Triângulos, Quadrados, Retângulos, Outros Polígonos, Caminho, Passadeira, Espelho, Desenho, Conspurcação, Avaria, Afunilamento, Desmembramento, Cabeças, Balões, Berbequim, Agulha, Olhar, Movimento, Palavra.
Criei um desenho: tinha parênteses-chaves, retângulos, triângulos, quadrados, linhas, cruzamentos, pontos de descontinuidade e muitos conceitos. Tudo muito organizado e arrumado entre si, estabelecendo em seguida um caminho, vermelho, curvo, turvo e já menos delineado. Descrevo-o, utilizo as suas palavras para que se possa transformar noutro. Pode sempre ser outro, o dispositivo como ficção, como construção de uma possibilidade real imagética. Como transformar esse desenho? Transformo-o descrevendo-o, transformo-o destruindo-o, transformo-o fragilizando o seu mecanismo. A fragilidade da construção como manifesto de força na criação artística. Esta fragilidade, que se vulnerabiliza em lugares de pesquisa, onde uma tessitura fina, virtuosa, complexa, se vai delineando e transformando em paisagem multidimensional. Este projeto constitui um manifesto de amor.

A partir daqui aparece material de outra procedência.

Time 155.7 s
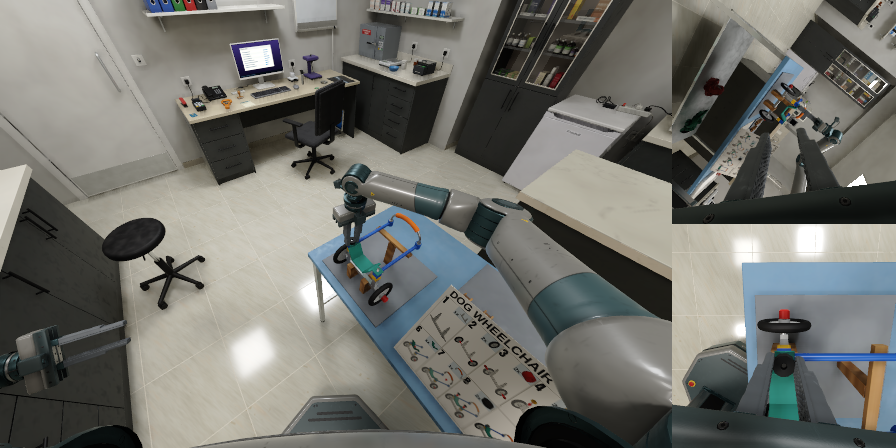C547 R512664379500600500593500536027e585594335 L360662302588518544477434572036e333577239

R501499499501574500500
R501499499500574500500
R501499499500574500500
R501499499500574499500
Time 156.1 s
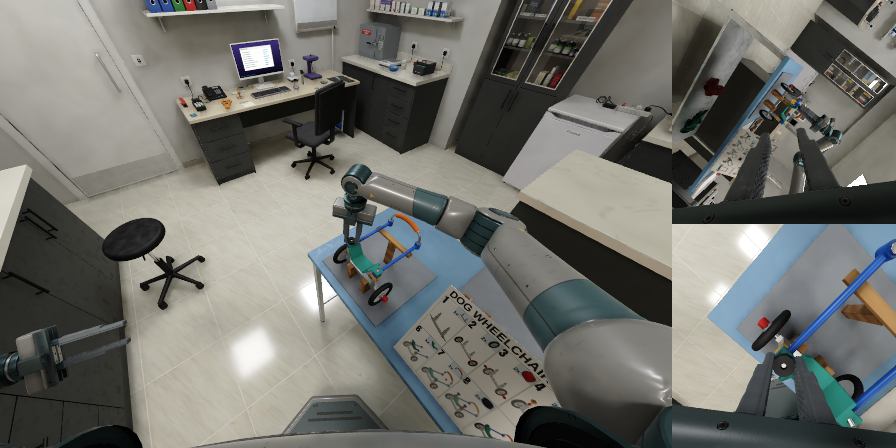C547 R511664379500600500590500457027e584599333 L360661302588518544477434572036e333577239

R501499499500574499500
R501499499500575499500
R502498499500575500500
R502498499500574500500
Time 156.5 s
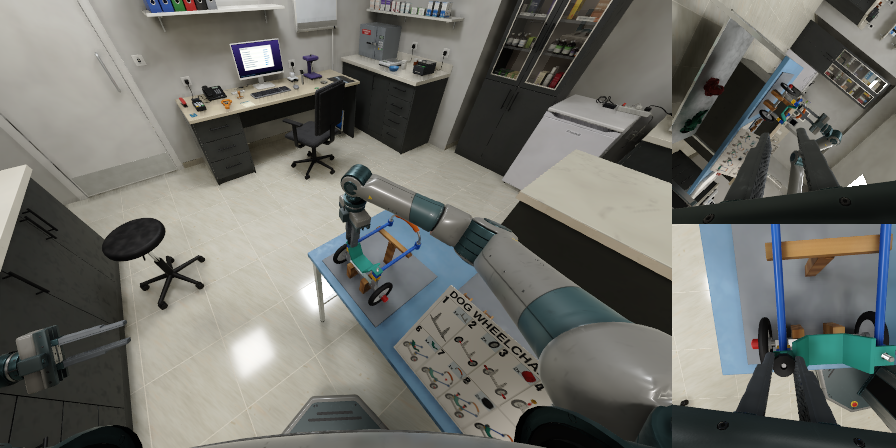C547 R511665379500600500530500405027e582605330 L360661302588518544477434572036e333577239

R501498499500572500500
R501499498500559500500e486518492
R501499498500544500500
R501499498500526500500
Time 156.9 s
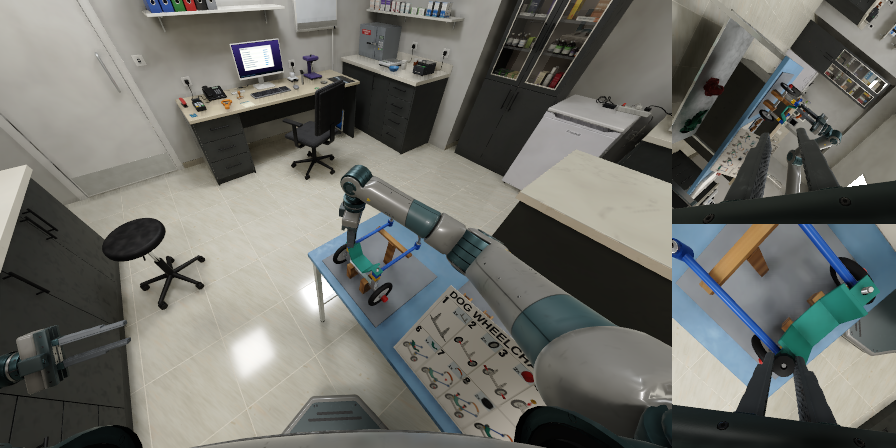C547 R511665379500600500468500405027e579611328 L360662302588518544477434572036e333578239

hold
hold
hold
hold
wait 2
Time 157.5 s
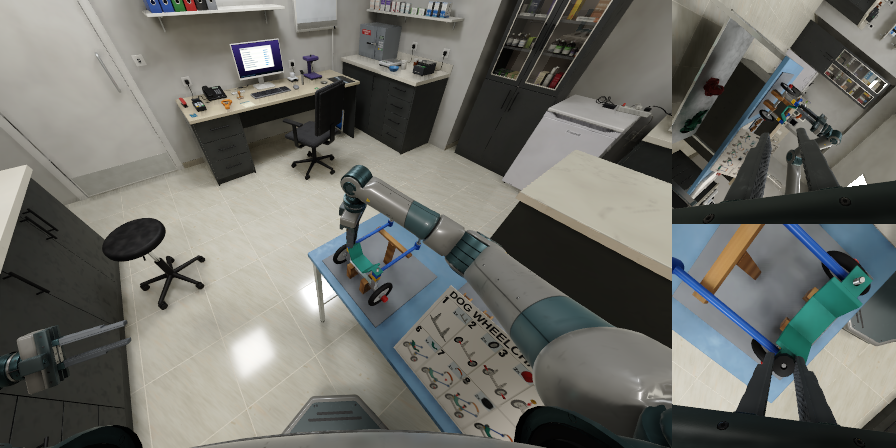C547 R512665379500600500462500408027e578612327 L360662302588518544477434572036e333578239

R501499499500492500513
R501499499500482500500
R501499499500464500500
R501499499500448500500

[1] Bolter, J. D., & Grusin, R. A. (1999). Remediation: Understanding new media. Cambridge, Mass: MIT Press.
[2] Santos, Telma João. (2014). On turbulence: in between mathematics and performance, Performance Research, Vol 19, Issue 5, pp 7-12.
[3] Altintzoglou, Euripides (2018). Portraiture and Critical Reflections on Being, New York: Routledge.